The transitions are the methods on WarmPool:

  • add_slot(slot) — append a freshly-built PoolSlot to the pool. Beyond max_slots, additions are silently ignored (warm_pool.py:93-116).
  • claim_slot(role) — return the oldest ready slot matching role, marking it claimed. Returns None if no match exists; the spawner falls back to the cold path (warm_pool.py:118-148).
  • release_slot(slot_id) — mark a slot expired once the agent releases its worktree. Called from Spawner._release_warm_pool_slot during agent reaping (spawner_core.py:1038-1043, :1947).
  • expire_stale(now=None) — sweep ready slots older than slot_ttl_seconds and move them to expired. Run periodically by the spawner on its tick loop (warm_pool.py:170-197).

The pool itself never creates slots — that's the spawner / refiller agent's job. The pool just tracks state and serves claims FIFO. This keeps WarmPool synchronous, lock-free, and easy to test (every state transition produces a new immutable PoolSlot).

Pool stats are available via pool.stats() ({ready, claimed, expired, total}) and pool.available_roles() for dashboards.


When the pool is empty

Spawn proceeds on the cold path. There is no blocking, no retry, no "please wait while we provision a slot". Two consequences:

  • Cold spawns are still safe. A pool miss is just a missed optimization, not an error.
  • Bursts erode the pool fast. Five steps in one stage with roles: [backend] and max_slots: 3 will hit the pool twice and then cold-spawn three. Refill happens in the background between ticks.
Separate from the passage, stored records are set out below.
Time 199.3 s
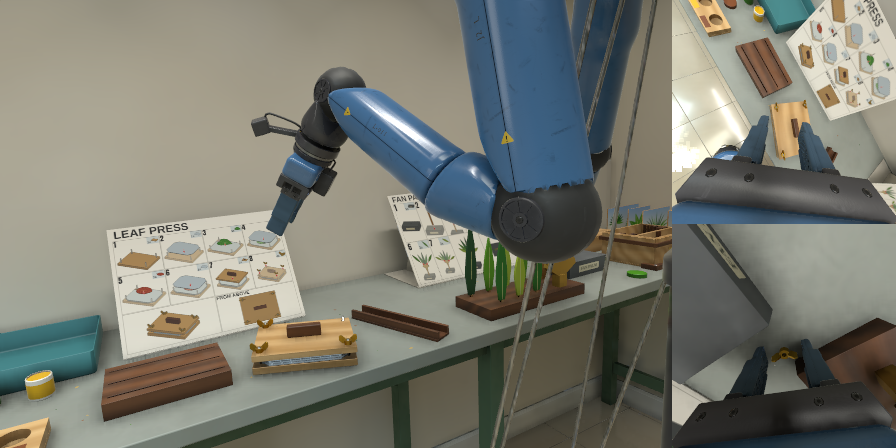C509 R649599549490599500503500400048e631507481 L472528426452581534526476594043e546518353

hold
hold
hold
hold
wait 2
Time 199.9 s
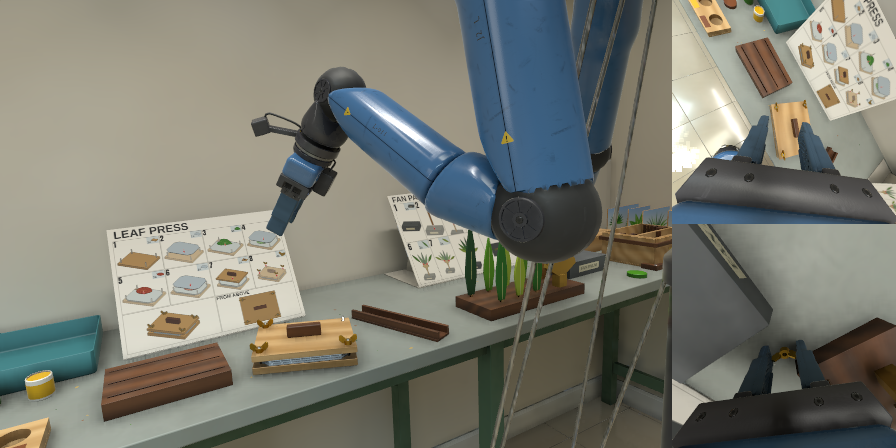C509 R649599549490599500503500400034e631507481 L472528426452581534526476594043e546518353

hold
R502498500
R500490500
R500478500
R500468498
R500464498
If you see consistent miss rates in logs (logger.info("Using warm pool slot %s...") versus worktree_mgr.create() calls), bump max_slots and add the missing roles to warm_pool.roles.


Resource cost

Each ready slot is a live git worktree plus optionally a live MCP server process. Concrete costs:

  • Disk: roughly 1 worktree-worth per slot. Hardlinked under .sdd/worktrees/, so disk usage scales with how much your build produces, not the repo size itself.
  • Inodes: significant on shallow filesystems with low inode budgets (CI runners). Watch this on Alpine-based images.
  • Memory / processes: only if you start MCP servers per slot — otherwise zero RAM cost while idle.
  • Branch state: each worktree owns a checked-out branch; you may see extra entries in git worktree list. Reaping stale slots prunes these.
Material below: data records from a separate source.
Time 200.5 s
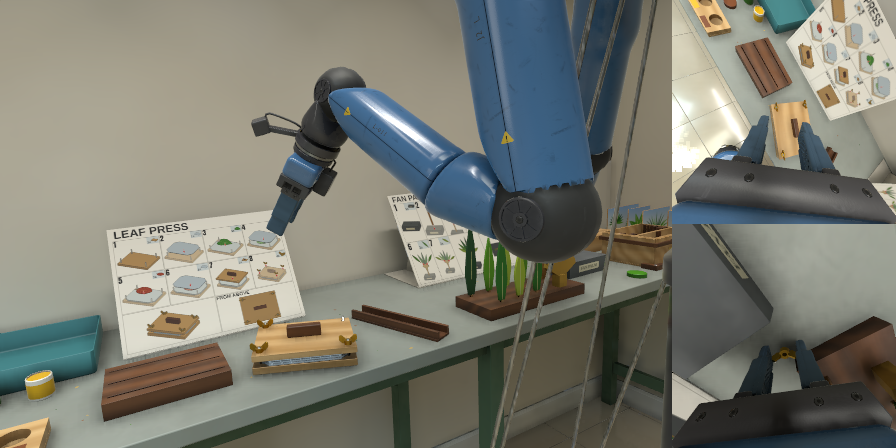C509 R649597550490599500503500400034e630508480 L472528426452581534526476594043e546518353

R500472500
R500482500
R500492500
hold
Trade-off: slots cost real disk to save real seconds. Three slots is the default sweet spot.


When to disable

The pool is opt-in. Skip the warm_pool: config block (or set max_slots: 0) when:

  • Every spawn already eats hours. The 5–15 s saving is rounding error in long agentic runs.
  • You are debugging the spawner. Determinism beats speed here — cold-path spawns are easier to reason about under a debugger.
  • CI / ephemeral envs. On a fresh runner you'll never amortise the pool fill. Run cold.
  • Tight disk budget. Each slot is a worktree; if you're already flirting with disk-full, deny yourself the optimisation.
  • Unusual roles. If most spawns are for one-off roles not listed in warm_pool.roles, the pool will sit empty anyway. Either expand the role list or disable.
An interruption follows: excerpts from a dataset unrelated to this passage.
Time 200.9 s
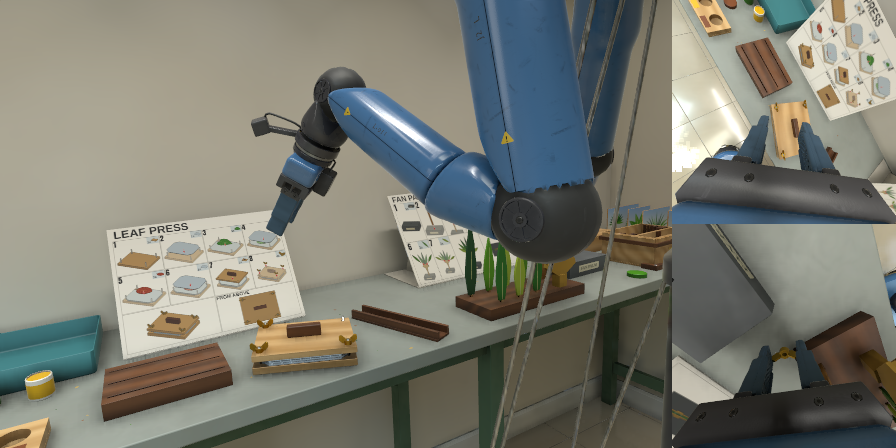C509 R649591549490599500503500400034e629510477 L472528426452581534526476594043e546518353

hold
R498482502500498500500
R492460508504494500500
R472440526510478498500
Re-enabling is just adding the config section back; no migration cost.


Code pointers

Concern File
Pool data structures + state machine src/bernstein/core/agents/warm_pool.py
YAML config loader src/bernstein/core/agents/warm_pool.py:235-303 (load_warm_pool_config)
Spawner integration (claim) src/bernstein/core/agents/spawner_core.py:1591-1616
Spawner integration (release) src/bernstein/core/agents/spawner_core.py:1038-1043, :1947
Routing helper that picks model tier per slot src/bernstein/core/agents/spawner_warm_pool.py
Merge / reap path src/bernstein/core/agents/spawner_merge.py:125-...

See also: state-persistence.md for the .sdd/worktrees/ layout each slot writes into; adaptive-parallelism.md for the related controller that decides how many agents to run at once (the warm pool sizes the latency curve, adaptive parallelism sizes the width).